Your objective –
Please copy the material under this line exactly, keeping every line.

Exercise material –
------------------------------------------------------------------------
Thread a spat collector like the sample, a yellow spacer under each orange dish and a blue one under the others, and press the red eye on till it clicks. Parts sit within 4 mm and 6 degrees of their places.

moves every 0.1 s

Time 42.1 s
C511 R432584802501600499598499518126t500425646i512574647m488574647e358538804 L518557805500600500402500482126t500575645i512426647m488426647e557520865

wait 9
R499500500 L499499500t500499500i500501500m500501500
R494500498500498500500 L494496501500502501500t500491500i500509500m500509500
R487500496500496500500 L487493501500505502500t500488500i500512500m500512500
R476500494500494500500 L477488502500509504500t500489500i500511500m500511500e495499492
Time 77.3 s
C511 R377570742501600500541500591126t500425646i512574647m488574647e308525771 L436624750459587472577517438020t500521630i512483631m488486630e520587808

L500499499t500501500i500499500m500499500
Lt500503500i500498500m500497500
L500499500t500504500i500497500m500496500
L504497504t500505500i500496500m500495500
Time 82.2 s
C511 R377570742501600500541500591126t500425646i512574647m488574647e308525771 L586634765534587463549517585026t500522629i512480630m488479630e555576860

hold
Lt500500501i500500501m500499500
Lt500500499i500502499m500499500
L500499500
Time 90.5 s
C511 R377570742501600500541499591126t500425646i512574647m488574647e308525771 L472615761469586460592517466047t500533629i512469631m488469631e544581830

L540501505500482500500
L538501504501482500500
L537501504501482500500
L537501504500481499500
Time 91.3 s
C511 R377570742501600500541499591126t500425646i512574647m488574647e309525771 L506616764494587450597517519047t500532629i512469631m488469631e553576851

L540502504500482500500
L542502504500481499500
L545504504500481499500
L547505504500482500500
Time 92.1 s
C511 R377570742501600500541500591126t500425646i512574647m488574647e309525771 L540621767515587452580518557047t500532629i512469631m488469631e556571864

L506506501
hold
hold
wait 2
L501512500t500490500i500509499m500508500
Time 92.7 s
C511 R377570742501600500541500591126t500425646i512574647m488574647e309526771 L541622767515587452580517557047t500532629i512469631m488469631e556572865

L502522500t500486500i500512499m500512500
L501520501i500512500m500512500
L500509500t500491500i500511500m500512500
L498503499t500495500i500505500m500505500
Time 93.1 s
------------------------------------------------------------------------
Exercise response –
Thread a spat collector like the sample, a yellow spacer under each orange dish and a blue one under the others, and press the red eye on till it clicks. Parts sit within 4 mm and 6 degrees of their places.

moves every 0.1 s

Time 42.1 s
C511 R432584802501600499598499518126t500425646i512574647m488574647e358538804 L518557805500600500402500482126t500575645i512426647m488426647e557520865

wait 9
R499500500 L499499500t500499500i500501500m500501500
R494500498500498500500 L494496501500502501500t500491500i500509500m500509500
R487500496500496500500 L487493501500505502500t500488500i500512500m500512500
R476500494500494500500 L477488502500509504500t500489500i500511500m500511500e495499492
Time 77.3 s
C511 R377570742501600500541500591126t500425646i512574647m488574647e308525771 L436624750459587472577517438020t500521630i512483631m488486630e520587808

L500499499t500501500i500499500m500499500
Lt500503500i500498500m500497500
L500499500t500504500i500497500m500496500
L504497504t500505500i500496500m500495500
Time 82.2 s
C511 R377570742501600500541500591126t500425646i512574647m488574647e308525771 L586634765534587463549517585026t500522629i512480630m488479630e555576860

hold
Lt500500501i500500501m500499500
Lt500500499i500502499m500499500
L500499500
Time 90.5 s
C511 R377570742501600500541499591126t500425646i512574647m488574647e308525771 L472615761469586460592517466047t500533629i512469631m488469631e544581830

L540501505500482500500
L538501504501482500500
L537501504501482500500
L537501504500481499500
Time 91.3 s
C511 R377570742501600500541499591126t500425646i512574647m488574647e309525771 L506616764494587450597517519047t500532629i512469631m488469631e553576851

L540502504500482500500
L542502504500481499500
L545504504500481499500
L547505504500482500500
Time 92.1 s
C511 R377570742501600500541500591126t500425646i512574647m488574647e309525771 L540621767515587452580518557047t500532629i512469631m488469631e556571864

L506506501
hold
hold
wait 2
L501512500t500490500i500509499m500508500
Time 92.7 s
C511 R377570742501600500541500591126t500425646i512574647m488574647e309526771 L541622767515587452580517557047t500532629i512469631m488469631e556572865

L502522500t500486500i500512499m500512500
L501520501i500512500m500512500
L500509500t500491500i500511500m500512500
L498503499t500495500i500505500m500505500
Time 93.1 s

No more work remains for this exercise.